Fall Classic, indeed!






Here's Boston Red Sox ace, Curt Schilling. It's not hard to understand why fair-weather fans like myself return to the old game once the leaves start changing their hue when the weather is not so fair. I spurned baseball when I was a thirteen, having been plunked by too many fast pitches in Babe Ruth little league. I was the type of batter who'd come up to bat with his eyes closed . . . I was that scared of the baseball. Even so, watching the playoffs on television transports me back to the days when I was even younger . . . eight or so. The ball didn't scare me then . . . losing did.
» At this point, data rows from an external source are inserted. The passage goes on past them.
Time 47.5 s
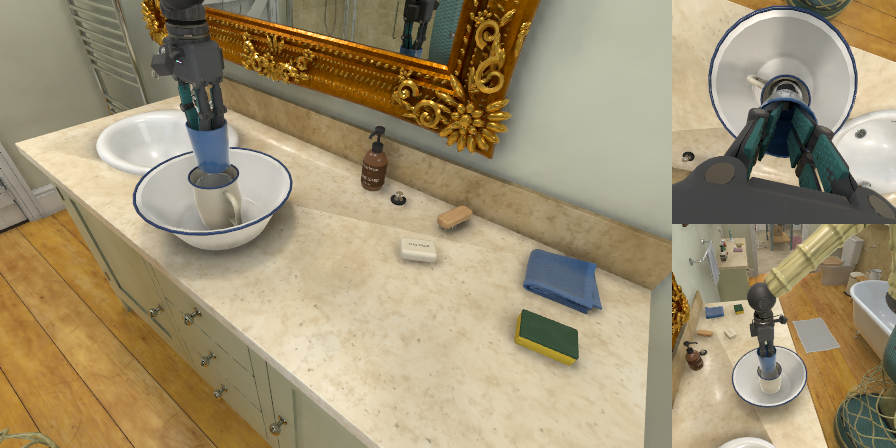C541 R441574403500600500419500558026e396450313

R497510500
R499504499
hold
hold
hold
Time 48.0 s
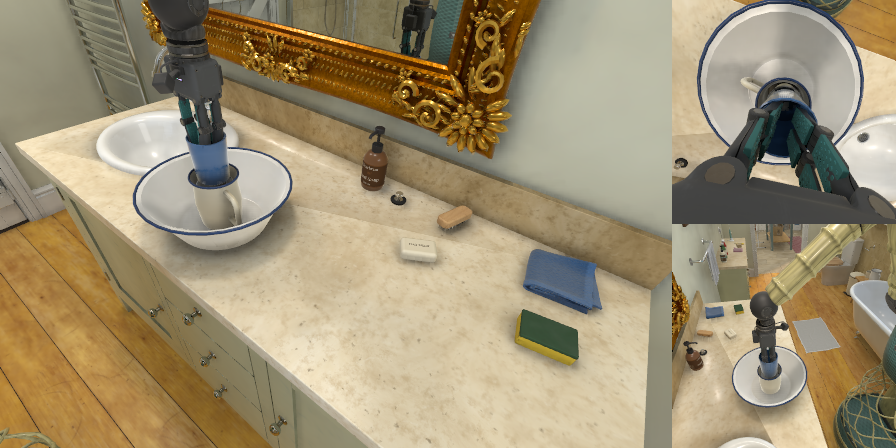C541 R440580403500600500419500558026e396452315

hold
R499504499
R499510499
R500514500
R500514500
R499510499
Last night's Game 6 had it's own brand of poetry, a type of Epic if you will, spanning from 1918 to present day. No team has ever come back from a 3-0 deficit to tie a series up. And yet, the Red Sox did that very thing on the powerful right arm of a pitcher who was hobbling around on one-leg for the better part of four hours. Schilling's performance was brave, his ankle clearly bleeding through his sock . . .. That was a clear symbol for someone such as myself who fishes for symbolism in almost everything.
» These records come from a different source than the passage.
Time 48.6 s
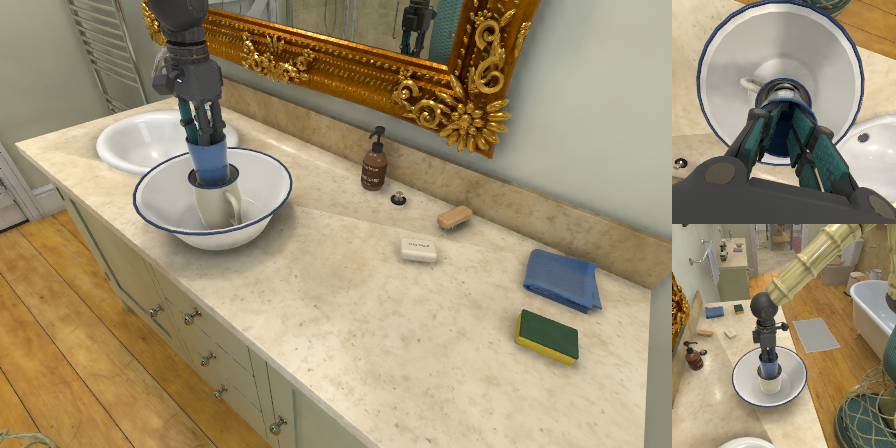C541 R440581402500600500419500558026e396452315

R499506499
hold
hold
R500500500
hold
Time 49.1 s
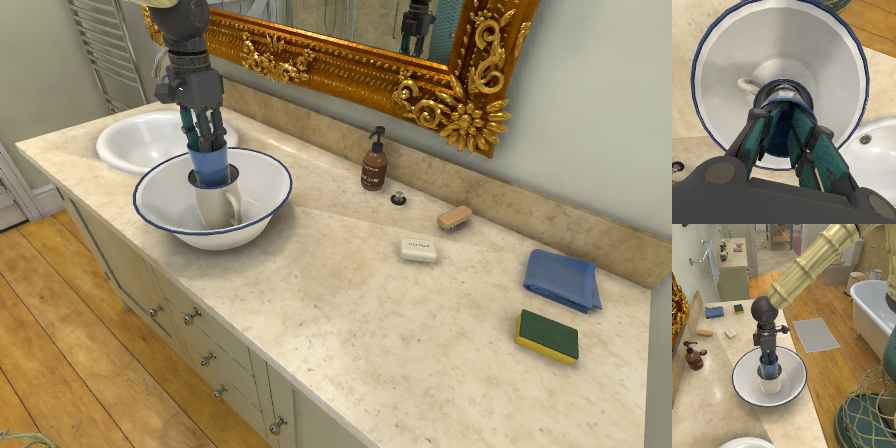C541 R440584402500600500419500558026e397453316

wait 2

I had the opportunity to see the Yankees take on the Red Sox last summer with my mother and father. It was their first baseball game. Mike Mussina and Pedro Martinez were facing each other. Hell of a game. It was hot in Yankee Stadium. We were sitting next to a bunch of Red Sox fans who howled the entire game. My parents were thrilled . . . not with the game, but with the fandom. The Red Sox lost in the ninth inning, but the contest between the NY/Boston fans continued well after the game was over, down the stairs, the exit ramps, the streets, and into the subways. There were no fights, but there were several near-fights. There were lively conversations about the game people had just witnessed. My father was particularly tickled about the game. We all came out of the subway and got to our hotel, quite burned from the afternoon sun. My father had a clear line that divided the top of his forehead from the bottom of his forehead from where his baseball cap had been. My mother kept smearing him with an ointment, but she couldn't wipe the grin off his face. We had all seen 55,000 people rapt with passion and shared in that passion for three hours. If you don't understand baseball or sports, surely you understand that one thing.



So when I watched the little bit of blood trickle out from Schilling's sock as he left the game in the seventh inning, I knew that the place to be on this Tuesday night was out at Yankee Stadium, mist from the moisture adding to the already chilling 46 and cooling temperature. There were still more innings to go and I was ready for them.